Так как лампочку позаимствовать нельзя, Христиан вносит в душную комнатенку тетки свой чемодан, открывает его, разбирает и осматривает немногие обнаружившиеся в нем вещи, пытаясь унять душевное смятение и приготовиться ко сну. Пижама, полотенце, безопасная бритва, мыло и зубная щетка. Вот, собственно, почти все. Еще блокнот, в который вложены семейные фотографии. И паспорт, в котором спрятан обратный билет на поезд. Ему хочется вызвать перед сном в памяти лица дочерей. Старшая, рыжая красавица-хохотушка, похожа на Руди, младшая, полная тихая блондинка, себе на уме – на Альбрехта. Он пытается их увидеть, но вместо лиц сперва появляются белые пятна, потом вдруг – лица старших братьев. Христиан, изумленный этим последним предательством памяти, торопливо припоминает лицо жены, но вместо него видит лицо матери, а затем – ничто, трепещущую пустоту. Он раскрывает блокнот и ищет фотографии, но они пропали. Вместо них за прозрачной обложкой виднеется сложенный лист бумаги. Христиан не помнит, чтобы он клал его туда и не знает, что это может быть. И вместе с тем, знает. Точно так же, как знает, что в паспорте нет никакого обратного билета ни на один поезд, уходящий из Караганды на север или на юг. Как знает имя чеченки, живущей теперь напротив, имена всех четверых детей Оксаны, сильно располневшей, но все такой же красивой и все так же не замечающей его в упор. Как знает все, что происходило здесь за последние двадцать лет, потому что он никуда не уезжал.

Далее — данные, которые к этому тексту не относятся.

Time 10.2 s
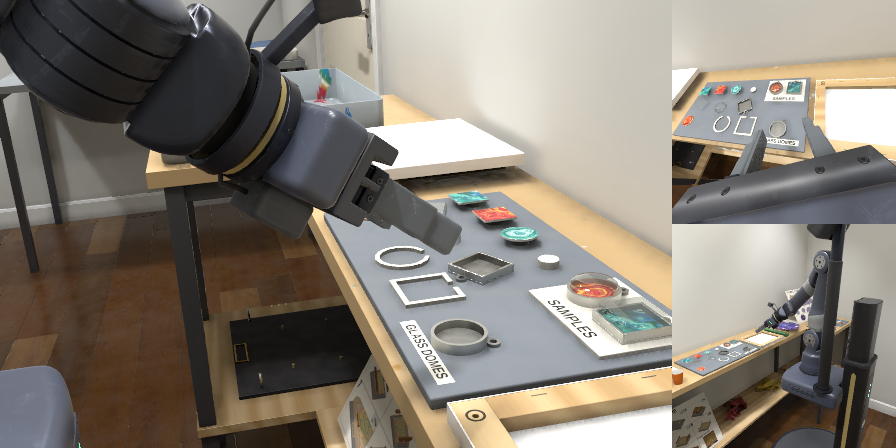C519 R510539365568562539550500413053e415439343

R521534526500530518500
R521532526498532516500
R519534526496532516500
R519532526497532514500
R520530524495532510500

В его висках колотится взбесившаяся кровь, он мотает головой, как человек, получивший сильный удар в лицо. Листок за обложкой блокнота притягивает его взгляд и в то же время внушает ужас. Христиан знает, что там написано, в общих чертах знает, потому что такие же врачебные заключения он приносит каждый раз после очередного пребывания в психоневрологическом диспансере, где наблюдается вот уже двадцать лет. Сперва он попадал туда на две-три недели раз в полгода, после отрезки времени, проводимого в больнице, стали расти, а островки свободы сокращаться. Да и что это была за свобода – жизнь впроголодь, рядом с безумной теткой, работа на заводе-банкроте у токарного станка, мастер-книголюб, вечно посмеивающийся над его фамилией… А после, когда болезнь стала прогрессировать, инвалидность, мизерная пенсия, лежание подолгу в стационаре… И тогда, чтобы забыть больницу, завод, тетку, он придумал, что уехал в Москву и лишь скучает о доме, оставшемся где-то очень далеко. Сперва придумал, а потом поверил.